State v. Rogers, 140 Idaho 223, 227, 91 P.3d 1127, 1131 (2004) (quoting 20 Am. Jur. 2d Courts § 70 (1995)). Again, the Industrial Commission received Hooper's restitution payments via the district court clerk. Thus, for the court to order the Industrial Commission to return Hooper's restitution payments, the Commission must have been served properly with a summons and complaint or submitted to the court's jurisdiction. There is nothing in the record, however, to suggest that the Commission ever received notice or appeared generally in this criminal proceeding to resist Hooper's motion to refund his restitution payments. The district court therefore was correct when it ruled that it had no jurisdiction to order the Commission to return the restitution payments. See State v. Sego, No. 02C01-9411-CC-00244, 1995 WL 454020, at *2 (Tenn. Crim. App. Aug. 2, 1995) (unpublished opinion) (finding that the court lacked jurisdiction to refund defendant's restitution payments because the money had been disbursed to another party not before the court).

The district court lacks jurisdiction over the Industrial Commission even though it is a state agency and this is a criminal proceeding brought by the State. While county attorneys may perform executive functions, they are officers of the judicial branch. State v. Wharfield, 41 Idaho 14, 17, 236 P. 862, 862-63 (1925) (discussing Idaho Const. art. V, § 18 (1896)). When a county prosecutor charges a defendant in a criminal proceeding, he or she is exercising the State's inherent sovereign power to prosecute crime. Cf. United States v. Singleton, 165 F.3d 1297, 1300 (10th Cir. 1999) (holding that the U.S. Attorney's Office "is the alter ego of the United States exercising its sovereign power of prosecution"); La. State Bd. of Nursing v. Gautreaux, 39 So. 3d 806, 814 (La. Ct. App. 2010) (stating that the district attorney "exercises a portion of the sovereign power of the state"); People v. Robinson, 898 N.Y.S.2d 438, 440 (N.Y. Sup. Ct. 2010) (stating that the sovereign delegates to prosecutors the power to investigate and prosecute crime). County prosecutors represent the sovereign when bringing a criminal proceeding, not any individual state agency or political subdivision.
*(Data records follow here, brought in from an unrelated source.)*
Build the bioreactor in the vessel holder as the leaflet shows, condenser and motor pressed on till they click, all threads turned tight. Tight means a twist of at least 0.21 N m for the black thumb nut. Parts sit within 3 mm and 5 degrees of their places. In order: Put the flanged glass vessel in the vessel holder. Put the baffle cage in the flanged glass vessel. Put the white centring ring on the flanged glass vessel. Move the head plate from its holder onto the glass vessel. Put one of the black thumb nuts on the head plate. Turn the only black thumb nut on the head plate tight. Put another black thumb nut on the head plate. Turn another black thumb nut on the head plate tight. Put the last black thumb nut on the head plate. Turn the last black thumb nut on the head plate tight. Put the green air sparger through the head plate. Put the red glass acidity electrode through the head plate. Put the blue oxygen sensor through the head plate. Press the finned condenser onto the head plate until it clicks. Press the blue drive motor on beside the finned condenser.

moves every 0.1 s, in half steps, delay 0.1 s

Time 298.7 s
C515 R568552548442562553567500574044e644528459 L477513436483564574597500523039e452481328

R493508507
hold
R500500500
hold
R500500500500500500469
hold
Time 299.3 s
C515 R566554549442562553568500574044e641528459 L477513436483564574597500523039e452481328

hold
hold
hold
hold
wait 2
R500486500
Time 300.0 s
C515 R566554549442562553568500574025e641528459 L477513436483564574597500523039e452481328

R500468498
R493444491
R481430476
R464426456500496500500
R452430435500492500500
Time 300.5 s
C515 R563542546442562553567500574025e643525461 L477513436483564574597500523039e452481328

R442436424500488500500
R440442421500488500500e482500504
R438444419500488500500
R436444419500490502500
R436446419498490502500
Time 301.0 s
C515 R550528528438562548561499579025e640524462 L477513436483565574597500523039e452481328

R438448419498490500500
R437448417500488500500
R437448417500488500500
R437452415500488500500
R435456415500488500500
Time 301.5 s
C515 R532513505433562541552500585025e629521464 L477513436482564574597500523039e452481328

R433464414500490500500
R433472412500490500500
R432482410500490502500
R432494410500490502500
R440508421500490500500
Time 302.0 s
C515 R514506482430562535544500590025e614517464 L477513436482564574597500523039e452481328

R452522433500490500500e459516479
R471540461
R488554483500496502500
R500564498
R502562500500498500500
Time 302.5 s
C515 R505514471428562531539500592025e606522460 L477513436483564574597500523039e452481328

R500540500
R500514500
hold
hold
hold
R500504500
Although the State, acting through a county prosecutor, brought this criminal proceeding, the Industrial Commission was never a party to the action. Its attorneys never received notice of Hooper's motion seeking a restitution refund.


The district court was correct when it held that it lacked the personal jurisdiction necessary to order the Industrial Commission to refund Hooper's prior payments. Accordingly, we affirm the district court's decision vacating Hooper's restitution order but refusing to refund his prior payments. No costs are awarded.